L’episodio è avvenuto nel Portuense. Prima i litigi poi la violenza: «Mi ha spinto con forza e colpito alla pancia, così sono scappata di casa» 

Una brutta storia, ancora un episodio di violenza sulle donne che vede però protagonista una coppia giovane, la quale sta attraversando quello che sarebbe un momento magico - diciamo sulla carta - per ogni coppia, l’arrivo di un bambino. Vittima una ragazza di appena vent’anni, la quale si è vista costretta denunciare l’ex fidanzato in due occasioni pochi giorni prima di Natale, con la paura che quanto avvenuto si possa ripetere, anche se adesso è tornata a vivere a casa con sua madre ed il compagno di quest’ultima.

La coppia


La storia d’amore è nata durante l’estate, quando la ragazza viveva in casa di un’amica nel Portuense. Una sera ecco l’incontro con questo ragazzo, un amore che scoppia all’improvviso e che porta la ragazza - forse con troppa fretta ma la giovane età no n è stata d’aiuto - ad accettare l’invito del giovane a vivere a casa con la sua famiglia, sempre in territorio comunale di Portomaggiore. «Ho accettato, mi piaceva e stavo bene con lui - ammette la ragazza -, non pensavo certo che poi sarei rimasta incinta...».

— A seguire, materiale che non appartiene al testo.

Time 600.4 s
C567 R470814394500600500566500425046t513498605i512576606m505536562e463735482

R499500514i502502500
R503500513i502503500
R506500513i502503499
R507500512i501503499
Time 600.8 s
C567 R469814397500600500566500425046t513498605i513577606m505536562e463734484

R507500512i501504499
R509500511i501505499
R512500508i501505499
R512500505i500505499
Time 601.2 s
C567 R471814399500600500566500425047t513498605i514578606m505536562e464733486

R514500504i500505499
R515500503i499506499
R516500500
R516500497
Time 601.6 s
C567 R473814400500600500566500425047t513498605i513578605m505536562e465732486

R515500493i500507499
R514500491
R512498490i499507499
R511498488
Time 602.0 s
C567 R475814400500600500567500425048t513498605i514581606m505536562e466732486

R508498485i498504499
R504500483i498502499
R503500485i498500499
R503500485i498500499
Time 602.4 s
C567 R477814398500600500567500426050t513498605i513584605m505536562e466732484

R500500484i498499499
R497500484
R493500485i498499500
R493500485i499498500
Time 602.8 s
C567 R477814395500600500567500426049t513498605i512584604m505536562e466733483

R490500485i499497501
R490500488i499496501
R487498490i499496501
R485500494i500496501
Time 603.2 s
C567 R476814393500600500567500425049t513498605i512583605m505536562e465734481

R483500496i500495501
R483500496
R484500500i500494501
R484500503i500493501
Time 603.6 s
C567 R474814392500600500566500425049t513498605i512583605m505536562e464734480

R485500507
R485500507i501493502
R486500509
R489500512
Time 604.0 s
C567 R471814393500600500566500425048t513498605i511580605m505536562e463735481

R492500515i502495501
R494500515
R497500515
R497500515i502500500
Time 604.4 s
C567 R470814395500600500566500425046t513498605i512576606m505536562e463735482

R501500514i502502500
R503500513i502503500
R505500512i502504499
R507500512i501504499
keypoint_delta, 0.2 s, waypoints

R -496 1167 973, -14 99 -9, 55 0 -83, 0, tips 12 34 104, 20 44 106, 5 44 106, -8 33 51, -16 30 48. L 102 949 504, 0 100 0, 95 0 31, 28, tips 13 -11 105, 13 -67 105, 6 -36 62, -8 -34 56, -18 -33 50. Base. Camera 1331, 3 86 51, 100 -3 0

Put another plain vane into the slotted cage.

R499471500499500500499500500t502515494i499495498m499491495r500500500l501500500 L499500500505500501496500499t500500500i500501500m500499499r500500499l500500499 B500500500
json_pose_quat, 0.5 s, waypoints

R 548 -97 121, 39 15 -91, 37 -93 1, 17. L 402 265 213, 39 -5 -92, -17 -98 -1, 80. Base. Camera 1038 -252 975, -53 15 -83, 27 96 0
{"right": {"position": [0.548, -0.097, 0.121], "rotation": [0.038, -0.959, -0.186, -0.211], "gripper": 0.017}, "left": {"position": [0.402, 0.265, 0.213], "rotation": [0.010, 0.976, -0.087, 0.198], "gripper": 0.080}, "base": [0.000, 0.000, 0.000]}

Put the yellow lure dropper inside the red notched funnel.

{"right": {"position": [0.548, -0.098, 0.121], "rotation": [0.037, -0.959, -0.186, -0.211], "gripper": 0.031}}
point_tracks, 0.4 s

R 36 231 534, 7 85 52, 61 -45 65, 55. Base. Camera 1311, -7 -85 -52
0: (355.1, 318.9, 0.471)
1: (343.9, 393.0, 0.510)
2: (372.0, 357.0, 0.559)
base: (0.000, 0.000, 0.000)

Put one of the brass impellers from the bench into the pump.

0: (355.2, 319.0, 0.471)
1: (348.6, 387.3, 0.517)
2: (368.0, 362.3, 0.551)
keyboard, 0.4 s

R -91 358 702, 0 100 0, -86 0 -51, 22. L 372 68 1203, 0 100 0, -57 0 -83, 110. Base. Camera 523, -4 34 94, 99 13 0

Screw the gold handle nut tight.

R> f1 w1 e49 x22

Ma i problemi iniziano prima e per altri motivi: «I soldi, sempre i soldi. La famiglia del ragazzo mi chiedeva di contribuire alle spese e io lo facevo grazie a mia madre. Ma il denaro non bastava mai e veniva utilizzato per comprare birre o nuovi cellulari, non per pagare le bollette. Alcune volte i soldi mi sono spariti dalla borsetta».

La sorpresa

Con qualche litigio di troppo arrivano i mesi autunnali e una novità... «Avevo avuto dei dolori di pancia, pensavo di essere incinta ma la visita aveva riscontrato altri problemi. Poi a novembre ho fatto il test ed era negativo... l’ho lasciato nella borsetta e dopo qualche giorno la sorpresa: era positivo!». E qui iniziano i veri problemi, liti continue anche con i familiari del ragazzo, alla base sempre i soldi ma forse il motivo è un altro: «Non lo so, so soltanto che lui era diventato più cattivo e la famiglia chiedeva a me e mia madre sempre più denaro, minacciando di buttarmi fuori di casa incinta. Le prime violenze sono state psicologiche, volevano farmi litigare con mia madre. Poi a causa della gravidanza a rischio sono anche dovuta ricorrere a cure mediche, ma all’ospedale è venuto a prendermi un amico...».

La paura

E si arriva alla fatidica sera del 12 dicembre: «Lui aveva bevuto più del solito. Prima mi ha detto “Ero più felice quando tu non c’eri”, poi ha iniziato a spingermi con forza, colpendomi anche alla pancia. Per paura di peggiorare le cose sono stata zitta, ma la notte non ho chiuso occhio e al mattino con la scusa di andare al lavoro sono tornata da mia madre».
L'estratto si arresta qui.